July 16th, 2013
Every few years, among my more philosophical friends, the conversation turns to reincarnation. Generally I tire of it quickly — primarily because the vessels chosen for their souls are so cliched. Eagles, tigers, bulls, sharks, even snakes. The aggressive list should tell you that very few women have been among the chatterers. I hope this changes, but I fear disappointment. Physical aggression is a pretty attractive capability if your — and your family’s protection — is uppermost on your list of qualities.
My friend Richard is a very thoughtful man. He worked exceptionally hard for about thirty years as a gardener for the city. It’s a job that rewards the ability to live comfortably with only your thoughts to keep you company. It’s physically demanding, but when your eight hours are done, you can go right home — or not. Richard is often in the midst of a trimming job that he wants to get just right, and when he’s in the zone (yes, gardeners have zones too) he wants to finish. Even if it means putting in another hour of uncompensated work. So when he told me that when he dies, he wants to come back as a barnacle, I wasn’t surprised.

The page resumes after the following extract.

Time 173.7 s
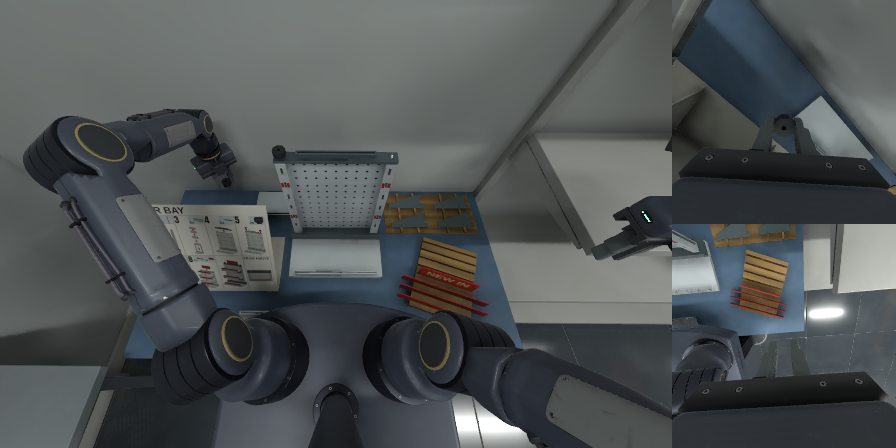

Now, I don’t believe barnacles are hard workers. Richard is, but that is probably not the attraction. They attach themselves to their host at their foreheads. Their testes are nearby (in their heads), allowing the sperm easy access to the shifting currents, so they may become parents. Having balls in your skull may be attractive to some men, but I don’t think Richard is one of those types either. It’s possible the attribute that attracts Richard is the one that would attract the rest of male-kind if we only knew about it: Barnacles have the longest penis to body ratio of any creature in the animal kingdom.
Wolves, Tigers, Foxes, all you guys who wear the Reincarnational Crown — why don’t you just go into the the woods, curl up in a leafy glade, and lick your nuts. You’ve been outgunned.